NOTE: The catalog module also provides a standalone function to plot individual sources and the corresponding image segmentation patches given some set of parameter(s). The plot_objects_segmentation function allows users to inspect the segmentation masks overlaid on the source. As the source morphological features are dependent on the resulting segmentation, it is important to ensure the generated patches are truly representative of the source morphology. This function allows users to input up to four segmentation detection thresholds (sigma_values), so as to visualize how different values affect the resulting source extent.
In the example below, we inspect a lens where only the i-band yields a positive detection at the strictest threshold (\(\sigma=5.0\)). The other four filters at this detection level would be non-detections and the corresponding morphological features would thus be cataloged with -999 values.
1import numpy as np
2from pyBIA import catalog
3
4# Load the lenses
5lens = np.load('lenses_10k.npy')
6
7# Plotting parameters
8median_bkg = None # Whether to subtract the background (set to None if background subtraction required)
9pix_conversion = 5.8 # Survey pixel-per-arcsecond (for setting the axes)
10crop_size = None # Will crop the image to be of this size, otherwise set to None
11xpix = ypix = lens.shape[2] // 2 # Cropped image will be centered about these coords, if not cropping set to None
12r_in = 15 # Inner radius (in pixels) of background annulus for local sky estimation
13r_out = 50 # Outer radius (in pixels) of background annulus.
14
15# Figure parameters
16fig_title = r'Example Lens' # Figure suptitle
17sup_titles = [r'$g$', r'$r$', r'$i$', r'$z$', r'$y$'] # Title(s) above each individual panel
18cmap = 'viridis' # Colormap to use when displaying input image, the segmentation patches always use binary
19
20# Segm detection parameters
21sigma_vals = [0.3, 1.0, 3.0, 5.0] # The detection threshold(s) to apply
22deblend = False # Whether to deblend detected sources
23kernel_size = 21 # Gaussian filter kernel size used to convolve the data prior to segmentation
24npixels = 9 # Required number of pixels above the sigma threshold required to detect a source
25connectivity = 8 # Scheme to determine how pixels are grouped into a detected source, either 4 (touch along edges) or 8 (edges and corners)

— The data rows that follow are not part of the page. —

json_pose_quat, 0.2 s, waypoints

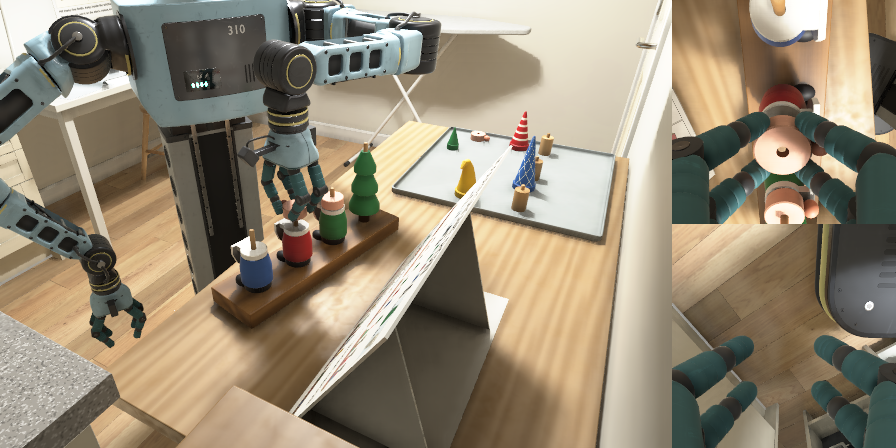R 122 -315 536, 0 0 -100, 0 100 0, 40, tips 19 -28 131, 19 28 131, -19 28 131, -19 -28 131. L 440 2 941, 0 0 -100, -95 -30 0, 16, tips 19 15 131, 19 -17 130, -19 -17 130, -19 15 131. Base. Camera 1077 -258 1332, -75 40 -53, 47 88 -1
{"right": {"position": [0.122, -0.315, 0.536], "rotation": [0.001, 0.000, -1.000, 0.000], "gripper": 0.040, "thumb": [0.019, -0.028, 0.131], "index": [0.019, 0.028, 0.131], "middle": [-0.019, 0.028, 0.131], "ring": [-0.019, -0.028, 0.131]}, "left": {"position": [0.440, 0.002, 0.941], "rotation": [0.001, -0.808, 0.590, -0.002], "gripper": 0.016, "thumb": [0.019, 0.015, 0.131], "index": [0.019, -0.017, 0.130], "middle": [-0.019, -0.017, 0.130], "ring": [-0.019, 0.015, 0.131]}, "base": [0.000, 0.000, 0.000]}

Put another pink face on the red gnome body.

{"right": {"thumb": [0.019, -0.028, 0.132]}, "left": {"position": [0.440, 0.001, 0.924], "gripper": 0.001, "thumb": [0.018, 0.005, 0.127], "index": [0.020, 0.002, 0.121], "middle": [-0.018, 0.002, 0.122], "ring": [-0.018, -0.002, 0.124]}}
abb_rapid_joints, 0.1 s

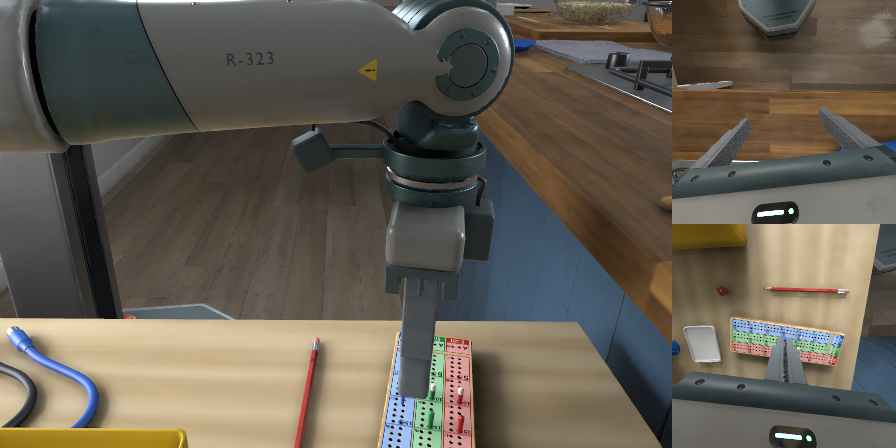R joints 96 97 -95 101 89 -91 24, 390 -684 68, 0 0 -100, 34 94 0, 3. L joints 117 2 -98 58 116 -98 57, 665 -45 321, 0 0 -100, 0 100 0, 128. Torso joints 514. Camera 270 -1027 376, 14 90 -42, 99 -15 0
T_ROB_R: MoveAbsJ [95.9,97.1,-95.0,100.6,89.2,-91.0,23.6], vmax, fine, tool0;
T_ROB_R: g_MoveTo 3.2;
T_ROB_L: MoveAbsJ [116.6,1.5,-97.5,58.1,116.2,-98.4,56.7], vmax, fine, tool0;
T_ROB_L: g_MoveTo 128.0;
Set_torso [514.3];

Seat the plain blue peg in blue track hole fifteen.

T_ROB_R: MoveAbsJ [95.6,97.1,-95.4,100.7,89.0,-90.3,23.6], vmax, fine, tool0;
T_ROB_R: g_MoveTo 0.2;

26threshold = 0 # Will plot the object present within the image center
27savefig = True # Whether to save the figure, it False it will show instead
28savepath = 'segm_example_lens.png' # Path (and/or filename) to save in/as
29
30i = 4 # Will plot the fifth source in the array
31
32# This function takes in up to 5 images, and plots the detection thresholds (up to 4 thresholds allowed)
33catalog.plot_objects_segmentation(
34 lens[i][0],
35 lens[i][1],
36 lens[i][2],
37 lens[i][3],
38 lens[i][4],
39 pix_conversion=pix_conversion,
40 sigma_values=sigma_vals,
41 deblend=deblend,
42 kernel_size=kernel_size,
43 npixels=npixels,
44 connectivity=connectivity,
45 threshold=threshold,
46 titles=sup_titles,
47 suptitle=fig_title,
48 cmap=cmap,
49 xpix=xpix,
50 ypix=ypix,
51 size=crop_size,
52 median_bkg=median_bkg,
53 savefig=savefig,
54 r_in=15,
55 r_out=50,
56 savepath=savepath
57 )
Visualization of segmentation maps across 5 bands. The binary masks illustrate the detected morphology at increasing sigma thresholds, computed from the sigma_values.